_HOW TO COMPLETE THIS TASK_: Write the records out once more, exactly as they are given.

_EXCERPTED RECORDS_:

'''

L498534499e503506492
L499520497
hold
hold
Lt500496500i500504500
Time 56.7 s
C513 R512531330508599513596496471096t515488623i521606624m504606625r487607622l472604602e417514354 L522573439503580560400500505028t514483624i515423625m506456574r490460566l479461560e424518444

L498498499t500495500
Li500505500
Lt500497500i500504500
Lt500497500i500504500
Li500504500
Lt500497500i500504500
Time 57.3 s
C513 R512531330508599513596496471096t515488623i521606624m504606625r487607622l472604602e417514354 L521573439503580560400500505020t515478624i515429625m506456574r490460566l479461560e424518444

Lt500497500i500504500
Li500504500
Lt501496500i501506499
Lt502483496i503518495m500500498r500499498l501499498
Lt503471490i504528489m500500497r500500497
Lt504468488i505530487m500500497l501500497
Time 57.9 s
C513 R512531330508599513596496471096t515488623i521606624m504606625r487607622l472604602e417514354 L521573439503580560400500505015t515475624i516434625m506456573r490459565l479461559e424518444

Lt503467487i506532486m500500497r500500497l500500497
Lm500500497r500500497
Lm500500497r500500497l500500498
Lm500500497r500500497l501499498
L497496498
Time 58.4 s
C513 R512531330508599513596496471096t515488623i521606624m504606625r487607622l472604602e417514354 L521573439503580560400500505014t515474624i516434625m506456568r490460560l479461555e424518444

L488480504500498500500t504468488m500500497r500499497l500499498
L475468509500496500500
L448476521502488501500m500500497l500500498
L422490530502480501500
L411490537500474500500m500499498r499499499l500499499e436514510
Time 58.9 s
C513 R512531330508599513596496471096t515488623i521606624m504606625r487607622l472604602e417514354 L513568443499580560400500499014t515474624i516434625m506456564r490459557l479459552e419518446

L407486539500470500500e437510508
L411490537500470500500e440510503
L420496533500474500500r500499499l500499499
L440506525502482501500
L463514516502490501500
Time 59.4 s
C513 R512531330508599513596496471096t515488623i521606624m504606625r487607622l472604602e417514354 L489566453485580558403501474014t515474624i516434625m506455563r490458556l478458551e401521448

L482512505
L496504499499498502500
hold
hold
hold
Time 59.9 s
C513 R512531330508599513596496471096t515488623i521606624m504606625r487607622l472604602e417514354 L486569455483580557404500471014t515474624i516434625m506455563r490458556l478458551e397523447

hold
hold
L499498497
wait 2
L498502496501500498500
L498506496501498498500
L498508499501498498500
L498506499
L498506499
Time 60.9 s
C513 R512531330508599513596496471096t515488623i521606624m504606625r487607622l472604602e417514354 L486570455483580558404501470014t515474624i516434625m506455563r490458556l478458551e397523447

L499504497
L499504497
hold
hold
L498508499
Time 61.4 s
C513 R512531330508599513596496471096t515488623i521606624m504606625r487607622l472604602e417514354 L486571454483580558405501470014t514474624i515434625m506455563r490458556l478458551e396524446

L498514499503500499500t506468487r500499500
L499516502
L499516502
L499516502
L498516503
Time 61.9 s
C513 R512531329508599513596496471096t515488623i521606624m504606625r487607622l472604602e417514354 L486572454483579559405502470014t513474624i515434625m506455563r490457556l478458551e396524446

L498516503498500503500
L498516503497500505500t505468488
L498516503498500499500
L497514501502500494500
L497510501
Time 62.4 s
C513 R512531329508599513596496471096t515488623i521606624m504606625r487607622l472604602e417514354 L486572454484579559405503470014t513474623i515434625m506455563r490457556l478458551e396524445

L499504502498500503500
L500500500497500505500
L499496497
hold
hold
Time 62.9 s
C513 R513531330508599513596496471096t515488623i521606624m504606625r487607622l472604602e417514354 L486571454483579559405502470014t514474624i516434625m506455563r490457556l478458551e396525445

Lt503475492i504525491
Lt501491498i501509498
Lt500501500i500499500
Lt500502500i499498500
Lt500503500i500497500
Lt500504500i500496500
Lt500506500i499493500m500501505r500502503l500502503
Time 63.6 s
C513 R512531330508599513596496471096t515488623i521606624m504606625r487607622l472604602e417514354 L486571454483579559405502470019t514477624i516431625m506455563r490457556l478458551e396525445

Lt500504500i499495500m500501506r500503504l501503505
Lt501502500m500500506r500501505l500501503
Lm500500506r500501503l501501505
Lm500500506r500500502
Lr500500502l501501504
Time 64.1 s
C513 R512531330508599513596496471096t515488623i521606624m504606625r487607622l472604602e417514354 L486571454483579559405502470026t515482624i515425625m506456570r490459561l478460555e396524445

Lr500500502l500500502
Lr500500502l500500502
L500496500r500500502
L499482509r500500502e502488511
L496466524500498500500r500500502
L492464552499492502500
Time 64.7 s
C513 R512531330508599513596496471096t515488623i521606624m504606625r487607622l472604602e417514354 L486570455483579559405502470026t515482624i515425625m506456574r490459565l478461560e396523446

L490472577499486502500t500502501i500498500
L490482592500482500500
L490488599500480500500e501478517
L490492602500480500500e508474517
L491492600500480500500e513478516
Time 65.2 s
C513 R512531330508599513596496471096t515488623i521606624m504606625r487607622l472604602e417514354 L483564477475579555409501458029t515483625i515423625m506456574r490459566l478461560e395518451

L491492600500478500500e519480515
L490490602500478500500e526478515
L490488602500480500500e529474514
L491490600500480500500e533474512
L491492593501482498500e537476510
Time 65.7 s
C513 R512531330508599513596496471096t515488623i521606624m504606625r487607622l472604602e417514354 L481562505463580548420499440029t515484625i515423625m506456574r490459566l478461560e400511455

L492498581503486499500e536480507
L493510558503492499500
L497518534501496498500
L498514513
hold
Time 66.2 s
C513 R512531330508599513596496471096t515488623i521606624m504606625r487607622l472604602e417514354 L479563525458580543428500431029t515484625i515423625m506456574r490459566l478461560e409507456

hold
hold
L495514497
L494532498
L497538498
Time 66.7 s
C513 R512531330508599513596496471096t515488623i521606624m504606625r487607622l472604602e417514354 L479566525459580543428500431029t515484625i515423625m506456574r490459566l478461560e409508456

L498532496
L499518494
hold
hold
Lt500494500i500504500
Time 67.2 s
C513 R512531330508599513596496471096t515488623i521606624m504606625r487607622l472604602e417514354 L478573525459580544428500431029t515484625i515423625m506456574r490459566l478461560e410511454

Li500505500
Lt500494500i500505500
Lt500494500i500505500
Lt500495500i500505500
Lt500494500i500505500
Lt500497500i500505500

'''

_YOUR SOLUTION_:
L498534499e503506492
L499520497
hold
hold
Lt500496500i500504500
Time 56.7 s
C513 R512531330508599513596496471096t515488623i521606624m504606625r487607622l472604602e417514354 L522573439503580560400500505028t514483624i515423625m506456574r490460566l479461560e424518444

L498498499t500495500
Li500505500
Lt500497500i500504500
Lt500497500i500504500
Li500504500
Lt500497500i500504500
Time 57.3 s
C513 R512531330508599513596496471096t515488623i521606624m504606625r487607622l472604602e417514354 L521573439503580560400500505020t515478624i515429625m506456574r490460566l479461560e424518444

Lt500497500i500504500
Li500504500
Lt501496500i501506499
Lt502483496i503518495m500500498r500499498l501499498
Lt503471490i504528489m500500497r500500497
Lt504468488i505530487m500500497l501500497
Time 57.9 s
C513 R512531330508599513596496471096t515488623i521606624m504606625r487607622l472604602e417514354 L521573439503580560400500505015t515475624i516434625m506456573r490459565l479461559e424518444

Lt503467487i506532486m500500497r500500497l500500497
Lm500500497r500500497
Lm500500497r500500497l500500498
Lm500500497r500500497l501499498
L497496498
Time 58.4 s
C513 R512531330508599513596496471096t515488623i521606624m504606625r487607622l472604602e417514354 L521573439503580560400500505014t515474624i516434625m506456568r490460560l479461555e424518444

L488480504500498500500t504468488m500500497r500499497l500499498
L475468509500496500500
L448476521502488501500m500500497l500500498
L422490530502480501500
L411490537500474500500m500499498r499499499l500499499e436514510
Time 58.9 s
C513 R512531330508599513596496471096t515488623i521606624m504606625r487607622l472604602e417514354 L513568443499580560400500499014t515474624i516434625m506456564r490459557l479459552e419518446

L407486539500470500500e437510508
L411490537500470500500e440510503
L420496533500474500500r500499499l500499499
L440506525502482501500
L463514516502490501500
Time 59.4 s
C513 R512531330508599513596496471096t515488623i521606624m504606625r487607622l472604602e417514354 L489566453485580558403501474014t515474624i516434625m506455563r490458556l478458551e401521448

L482512505
L496504499499498502500
hold
hold
hold
Time 59.9 s
C513 R512531330508599513596496471096t515488623i521606624m504606625r487607622l472604602e417514354 L486569455483580557404500471014t515474624i516434625m506455563r490458556l478458551e397523447

hold
hold
L499498497
wait 2
L498502496501500498500
L498506496501498498500
L498508499501498498500
L498506499
L498506499
Time 60.9 s
C513 R512531330508599513596496471096t515488623i521606624m504606625r487607622l472604602e417514354 L486570455483580558404501470014t515474624i516434625m506455563r490458556l478458551e397523447

L499504497
L499504497
hold
hold
L498508499
Time 61.4 s
C513 R512531330508599513596496471096t515488623i521606624m504606625r487607622l472604602e417514354 L486571454483580558405501470014t514474624i515434625m506455563r490458556l478458551e396524446

L498514499503500499500t506468487r500499500
L499516502
L499516502
L499516502
L498516503
Time 61.9 s
C513 R512531329508599513596496471096t515488623i521606624m504606625r487607622l472604602e417514354 L486572454483579559405502470014t513474624i515434625m506455563r490457556l478458551e396524446

L498516503498500503500
L498516503497500505500t505468488
L498516503498500499500
L497514501502500494500
L497510501
Time 62.4 s
C513 R512531329508599513596496471096t515488623i521606624m504606625r487607622l472604602e417514354 L486572454484579559405503470014t513474623i515434625m506455563r490457556l478458551e396524445

L499504502498500503500
L500500500497500505500
L499496497
hold
hold
Time 62.9 s
C513 R513531330508599513596496471096t515488623i521606624m504606625r487607622l472604602e417514354 L486571454483579559405502470014t514474624i516434625m506455563r490457556l478458551e396525445

Lt503475492i504525491
Lt501491498i501509498
Lt500501500i500499500
Lt500502500i499498500
Lt500503500i500497500
Lt500504500i500496500
Lt500506500i499493500m500501505r500502503l500502503
Time 63.6 s
C513 R512531330508599513596496471096t515488623i521606624m504606625r487607622l472604602e417514354 L486571454483579559405502470019t514477624i516431625m506455563r490457556l478458551e396525445

Lt500504500i499495500m500501506r500503504l501503505
Lt501502500m500500506r500501505l500501503
Lm500500506r500501503l501501505
Lm500500506r500500502
Lr500500502l501501504
Time 64.1 s
C513 R512531330508599513596496471096t515488623i521606624m504606625r487607622l472604602e417514354 L486571454483579559405502470026t515482624i515425625m506456570r490459561l478460555e396524445

Lr500500502l500500502
Lr500500502l500500502
L500496500r500500502
L499482509r500500502e502488511
L496466524500498500500r500500502
L492464552499492502500
Time 64.7 s
C513 R512531330508599513596496471096t515488623i521606624m504606625r487607622l472604602e417514354 L486570455483579559405502470026t515482624i515425625m506456574r490459565l478461560e396523446

L490472577499486502500t500502501i500498500
L490482592500482500500
L490488599500480500500e501478517
L490492602500480500500e508474517
L491492600500480500500e513478516
Time 65.2 s
C513 R512531330508599513596496471096t515488623i521606624m504606625r487607622l472604602e417514354 L483564477475579555409501458029t515483625i515423625m506456574r490459566l478461560e395518451

L491492600500478500500e519480515
L490490602500478500500e526478515
L490488602500480500500e529474514
L491490600500480500500e533474512
L491492593501482498500e537476510
Time 65.7 s
C513 R512531330508599513596496471096t515488623i521606624m504606625r487607622l472604602e417514354 L481562505463580548420499440029t515484625i515423625m506456574r490459566l478461560e400511455

L492498581503486499500e536480507
L493510558503492499500
L497518534501496498500
L498514513
hold
Time 66.2 s
C513 R512531330508599513596496471096t515488623i521606624m504606625r487607622l472604602e417514354 L479563525458580543428500431029t515484625i515423625m506456574r490459566l478461560e409507456

hold
hold
L495514497
L494532498
L497538498
Time 66.7 s
C513 R512531330508599513596496471096t515488623i521606624m504606625r487607622l472604602e417514354 L479566525459580543428500431029t515484625i515423625m506456574r490459566l478461560e409508456

L498532496
L499518494
hold
hold
Lt500494500i500504500
Time 67.2 s
C513 R512531330508599513596496471096t515488623i521606624m504606625r487607622l472604602e417514354 L478573525459580544428500431029t515484625i515423625m506456574r490459566l478461560e410511454

Li500505500
Lt500494500i500505500
Lt500494500i500505500
Lt500495500i500505500
Lt500494500i500505500
Lt500497500i500505500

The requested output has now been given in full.